Changes in minimum test diameter (MTD) of a G. ruber white sensu lato (s.l.) and G. ruber white sensu stricto (s.s.), in relation summer (June, July, August, JJA) insolation at 30°N. Summer insolation at 30°N affects Indian monsoons, precipitation at the sources of the White Nile and Blue Nile, and runoff of Nile waters into the eastern Mediterranean Sea. S1a and S1b indicate time-periods of early and late Sapropel S1 formation, respectively. After Mojtahid et al. (2015)

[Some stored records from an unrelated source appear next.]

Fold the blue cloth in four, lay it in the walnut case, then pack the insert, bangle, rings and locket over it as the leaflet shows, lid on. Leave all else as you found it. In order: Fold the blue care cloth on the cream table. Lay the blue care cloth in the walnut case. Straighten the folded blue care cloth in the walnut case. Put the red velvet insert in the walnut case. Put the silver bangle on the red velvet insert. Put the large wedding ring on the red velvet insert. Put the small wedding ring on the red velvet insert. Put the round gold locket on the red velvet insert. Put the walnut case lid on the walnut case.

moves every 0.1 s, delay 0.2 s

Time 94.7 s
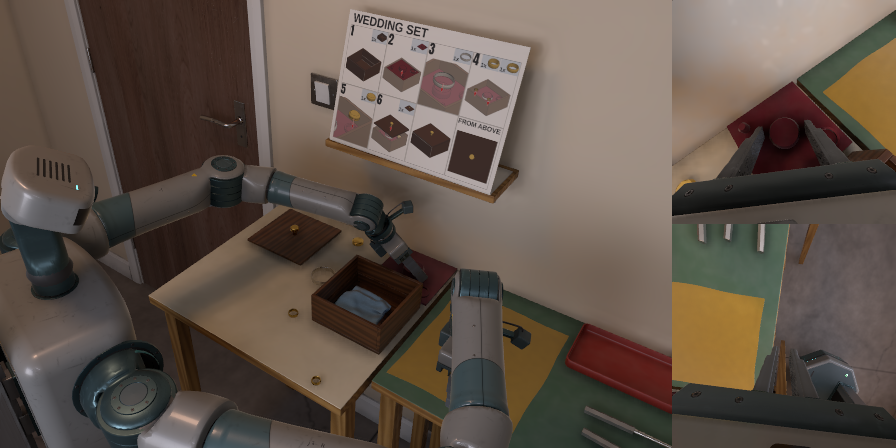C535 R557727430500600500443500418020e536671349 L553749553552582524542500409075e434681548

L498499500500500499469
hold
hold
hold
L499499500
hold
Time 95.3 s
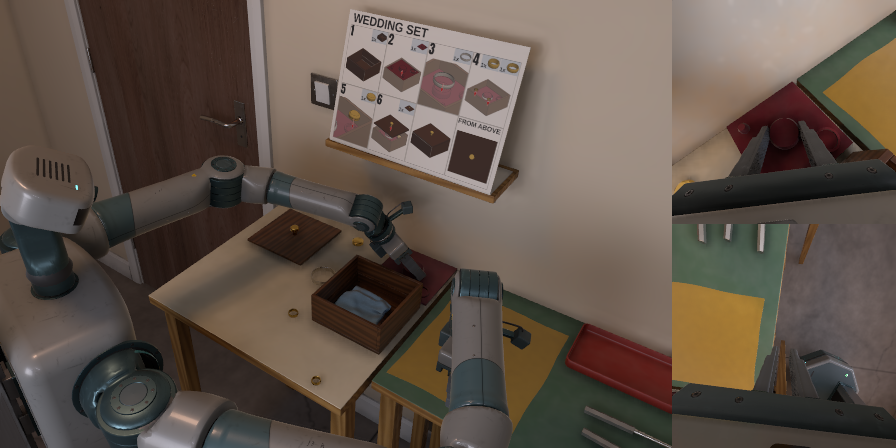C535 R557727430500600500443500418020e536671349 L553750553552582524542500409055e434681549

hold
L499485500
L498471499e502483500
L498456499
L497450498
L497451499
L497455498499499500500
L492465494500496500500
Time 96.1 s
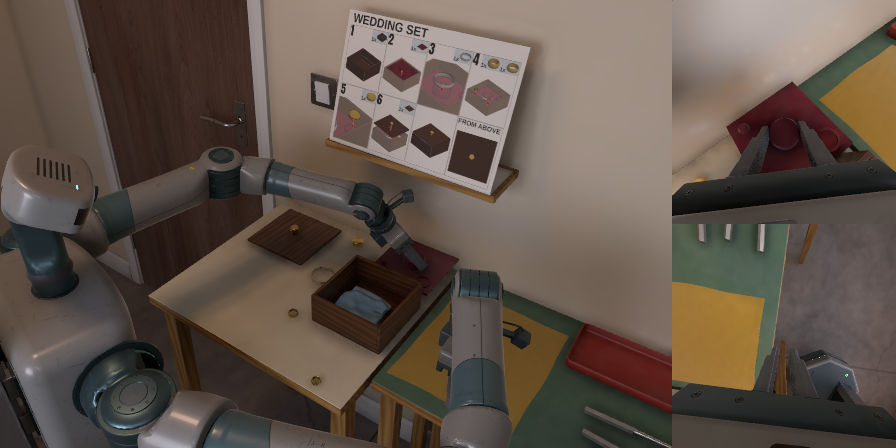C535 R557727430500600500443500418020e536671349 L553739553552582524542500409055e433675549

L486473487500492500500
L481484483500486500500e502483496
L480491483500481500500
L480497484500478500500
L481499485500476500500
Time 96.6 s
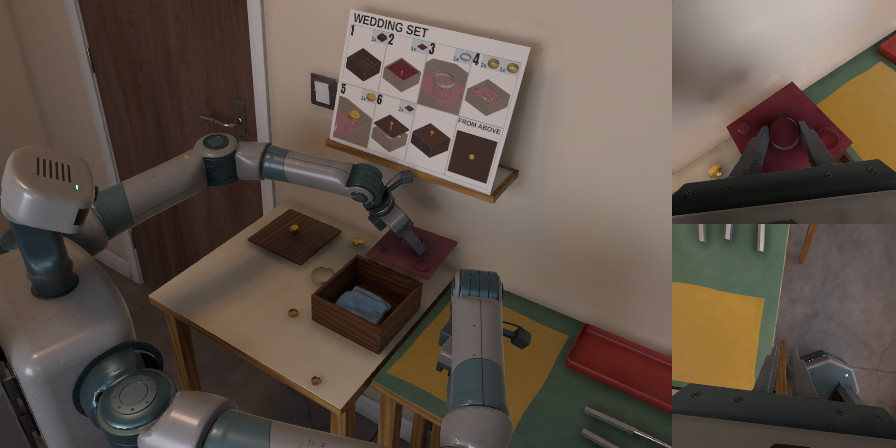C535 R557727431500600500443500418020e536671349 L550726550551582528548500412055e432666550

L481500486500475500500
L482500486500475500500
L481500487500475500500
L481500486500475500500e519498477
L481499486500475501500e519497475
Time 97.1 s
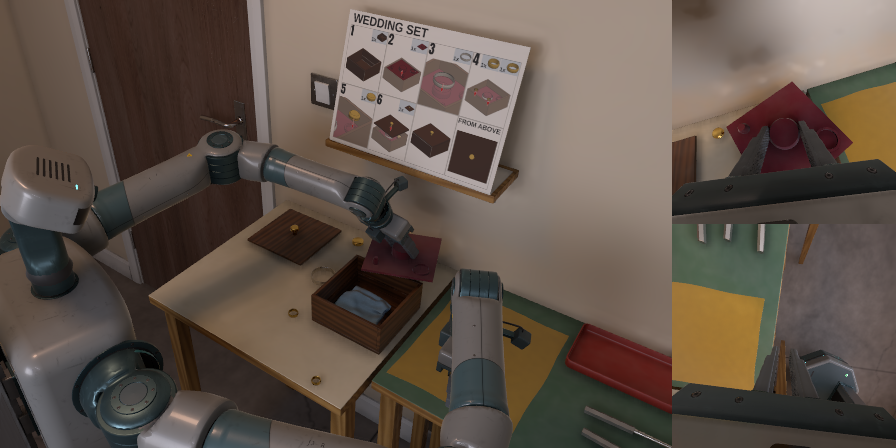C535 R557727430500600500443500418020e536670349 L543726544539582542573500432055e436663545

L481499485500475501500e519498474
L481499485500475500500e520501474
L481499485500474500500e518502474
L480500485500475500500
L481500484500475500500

The two examples on Ocean Acidification and Sapropel Formation presented above in brief merely indicate to which extent foraminifers can be employed as proxies in paleoceanography, climate research, and stratigraphy. The entire application spectrum is not limited to the chemical elements and isotopes discussed above, but includes a wide range of chemical elements and isotopes (e.g., Henderson 2002), and beyond the limits of current knowledge and feasibility. Options multiply when applying the range of methods (chemical and physical) and proxies to the different foraminifer species including morphotypes and genotypes. Moreover, certain proxies are applicable as multi-purpose tools. For example, stable oxygen isotopes yield information on the environment (e.g., temperature, salinity, and ice volume) and stratigraphy at the same time (Fig. 10.11). When adding data on population dynamics (e.g., species’ abundance) and the morphometry of individual tests and entire assemblages (e.g., calcite mass, test size, and porosity; Fig. 10.12), information again multiplies. The ultrastructure and composition of the organic tissues (e.g., N isotopes; Ren et al. 2009, 2012a) of foraminifers has not yet been analyzed to its full extent, and will add another new scope to the understanding of foraminifers and their applicability. Modern technology such as LA-ICP-MS and NanoSIMS provides detailed fine-scale data, for example, on diurnal changes in calcification under varying environmental conditions (e.g., Spero et al. 2015). Finally, complementary data from non-foraminifer proxies comprise important information (e.g., Fischer and Wefer 1999), and synergetic effects foster a better systematic understanding and quantification of processes and budgets of the changing ocean. Along with the rapid technological development, new questions and challenges will arise, and remedy may be provided. Ultimate goal of the community effort in (paleo-) environment and climate research are implementation in programs for a more sustainable management of the ocean and climate, and to preserve a habitable planet.